Did anyone follow that? The implication seems to be that if dissident comrades propose the circulation of a petition through official structures that would be fairer, as members who wish to sign their opposition to the leadership might not get to see the petition otherwise. So the SWP bans unofficial petitions in order to be fair to dissidents!
Mind you, the majority can mobilise support for its own positions in any way it chooses. Party notes reports that the October 20 aggregate of SWP members in Scotland were treated to an opening by Chris Bambery on the crisis within Respect. "After discussion "¦ a motion to endorse the decisions made by the central committee over the Respect crisis was passed unanimously."
And the next step in mobilising support for the leadership south of the border will be the emergency SWP national meeting "to discuss the latest developments in Respect" on Saturday November 3. This is to be followed by a series of pre-conference aggregates across the country during November as part of the build-up for the SWP's own annual conference to be held over the weekend of January 4-6 2008.
However, before that, the leadership has the Respect conference to contend with.

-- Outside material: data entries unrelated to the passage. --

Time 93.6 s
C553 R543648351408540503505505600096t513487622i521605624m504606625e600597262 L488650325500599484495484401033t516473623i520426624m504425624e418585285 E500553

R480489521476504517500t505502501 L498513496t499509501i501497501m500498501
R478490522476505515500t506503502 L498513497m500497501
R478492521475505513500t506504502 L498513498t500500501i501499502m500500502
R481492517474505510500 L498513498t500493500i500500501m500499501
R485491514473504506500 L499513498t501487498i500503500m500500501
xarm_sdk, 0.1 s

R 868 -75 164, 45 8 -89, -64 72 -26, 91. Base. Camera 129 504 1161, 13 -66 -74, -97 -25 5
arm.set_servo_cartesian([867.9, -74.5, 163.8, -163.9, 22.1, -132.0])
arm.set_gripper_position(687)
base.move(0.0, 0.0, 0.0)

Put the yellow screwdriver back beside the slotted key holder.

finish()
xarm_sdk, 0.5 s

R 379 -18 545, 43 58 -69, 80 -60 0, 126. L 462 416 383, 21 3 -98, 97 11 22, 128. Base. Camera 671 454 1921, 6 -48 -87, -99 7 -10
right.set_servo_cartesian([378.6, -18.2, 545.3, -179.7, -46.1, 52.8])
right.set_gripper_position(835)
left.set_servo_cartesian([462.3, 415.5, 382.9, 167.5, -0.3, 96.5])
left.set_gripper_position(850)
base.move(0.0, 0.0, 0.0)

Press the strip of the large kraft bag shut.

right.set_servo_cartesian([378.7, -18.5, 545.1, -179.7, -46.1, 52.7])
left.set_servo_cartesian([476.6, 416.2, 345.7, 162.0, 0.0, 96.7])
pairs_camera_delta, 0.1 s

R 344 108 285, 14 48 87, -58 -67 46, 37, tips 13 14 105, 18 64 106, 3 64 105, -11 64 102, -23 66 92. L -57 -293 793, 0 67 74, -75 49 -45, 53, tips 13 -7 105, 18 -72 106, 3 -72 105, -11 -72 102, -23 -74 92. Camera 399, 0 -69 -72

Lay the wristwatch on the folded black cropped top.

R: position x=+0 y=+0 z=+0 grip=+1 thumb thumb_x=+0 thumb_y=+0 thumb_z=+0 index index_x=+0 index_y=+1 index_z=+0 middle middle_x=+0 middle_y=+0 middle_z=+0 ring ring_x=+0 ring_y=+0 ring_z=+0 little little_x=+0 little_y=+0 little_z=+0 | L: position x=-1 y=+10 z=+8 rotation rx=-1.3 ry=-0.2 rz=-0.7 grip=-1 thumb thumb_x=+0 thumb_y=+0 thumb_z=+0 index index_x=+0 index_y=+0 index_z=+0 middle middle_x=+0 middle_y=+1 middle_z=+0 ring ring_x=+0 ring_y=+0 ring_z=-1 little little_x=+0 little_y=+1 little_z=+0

It has become increasingly clear that the political committee is having to fight on two fronts beforehand. It must mobilise as many of its own members as possible to ensure it has an overall majority despite the likely loss of student delegates and the big anti-SWP delegations from Tower Hamlets and Birmingham. But it must also try to ensure that the SWP delegates elected are onside, not more potential defectors to Galloway. Otherwise there is a real danger of Rees meeting his Waterloo on November 17-18.
It could well be a close run thing. If, say, 60% of delegates are SWP members, they will come under enormous pressure from Galloway and their own former leading comrades (Nick Wrack, Rob Hoveman, Kevin Ovenden, Ger Francis "¦) to put the 'interests of Respect' before the sectarian needs of the SWP.